Obote himself was like a man possessed. In his 25 years of guiding up the mountain this was the only group to summit together with no severe altitude sickness.
Twenty minutes maximum was allowed at the summit because internal organs get unhappy and start to break down. (I didn’t need any convincing to leave after I heard those words).
Some people on the summit didn’t get the chance to take photos because their camera batteries had drained with the cold -20 degrees centigrade.
After nine hours of climbing and celebrating it was time to head back to Barafu Campsite – 3.1/2 hours back down the mountain.
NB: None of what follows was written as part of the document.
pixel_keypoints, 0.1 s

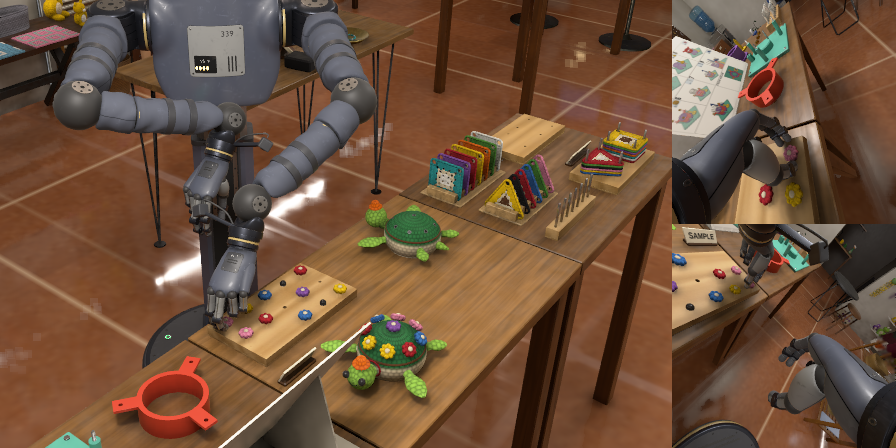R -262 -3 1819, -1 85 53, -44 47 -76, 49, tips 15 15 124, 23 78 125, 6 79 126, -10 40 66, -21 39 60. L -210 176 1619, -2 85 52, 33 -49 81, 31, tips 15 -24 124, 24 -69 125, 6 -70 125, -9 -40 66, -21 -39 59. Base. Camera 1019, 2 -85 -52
After a quick rest at the camp it was pack-up time and on to Millenium Camp for a good night’s sleep. We had been climbing and walking for 20 hours.
The descent was 2,000m and definitely tough on the knees and toes. But hey, who cared, everyone was high on adrenalin and we’d just waved to the world from the summit of Mt Kilimanjaro!
On the way down from Uhluru Peak we passed very close to the spectacular 10,000 year old glaciers and ice cliffs that still take up most of the summit area. They are HUGE.
We literally skied down the slopes from the summit on the scree (volcanic ash and stones) using our feet for skiis! I was hanging on to Donald (guide) for grim death as it wasn’t as easy for me as the young ones. Oh and I did get a present at the summit as promised – a bead bracelet in the colours of Kenya which I still have today.
Everyone found sleep difficult that night. So much excitement – words and personal stories were tumbling out of mouths with the excitement of our personal achievement. Making the summit of Mt Kilimanjaro when many others hadn’t been so lucky. Then suddenly……conquering Mt Everest was on everyone’s list – except mine!
The last day of walking
We were woken up at 4 am thinking we were in the middle of an earthquake. But no – it was the deep reverberations of humming by our African porters coming through the ground and our bodies. Then the singing started – the songs of Africa. We just laid there listening for about half an hour – what a surreal experience we were living.
Their happiness was contagious, spurred on because it was their last trek for the season and home was getting close.
After breakfast there were thank you speeches and tips handed out individually to the guides, porters and cooks (all 32 of them). My daughter did the lions share of this but thoroughly enjoyed the experience. (I think!)
After a final five hours of walking we arrived at Mweka for lunch and a beer with our support crew.
Back at the hotel, there were showers and hair washes – the first in TEN DAYS followed by massages of legs – particularly calf muscles.
We unanimously decided it had been the toughest physical challenge of our lives – AND also the most rewarding!
Next stop…on Safari!
Success (for the two of us) was followed by a four day safari in the Ngorongoro Crater, Tarangira and Lake Manyara Nationa Parks in search of our favourite creatures – elephants.
Statistics to Consider Before Climbing Mt Kilimanjaro.
The following statistics highlight the benefit of taking the longer Shira Route rather than the shorter 5 or 6 day climbs:
Success rate on summiting:
- All climbers, all routes 55%
- All climbers, all 5 day routes 27%
- All climbers, all 6 day routes 44%
- All climbers, all 7 days routes 64%
- All climbers, all 8 day routes 85%
- 3-7 deaths a year
Need to Know:
- Best time to travel is between June and October (we went in September)F
- Fitness is crucial – allow 3-6 months to build up physical (and mental) fitness, e.g. stairwalks, hiking hills in your neighbourhood a few times a week – including inclines and declines.
Need to Take:
- – Diamox
– The right gear, it gets freezing at night and on the summit. Climb Kilimanjaro Guide
Put Mt Kilimanjaro on your bucket list with your kids or grandkids – it’s a once in a lifetime experience with a satisfaction second to none.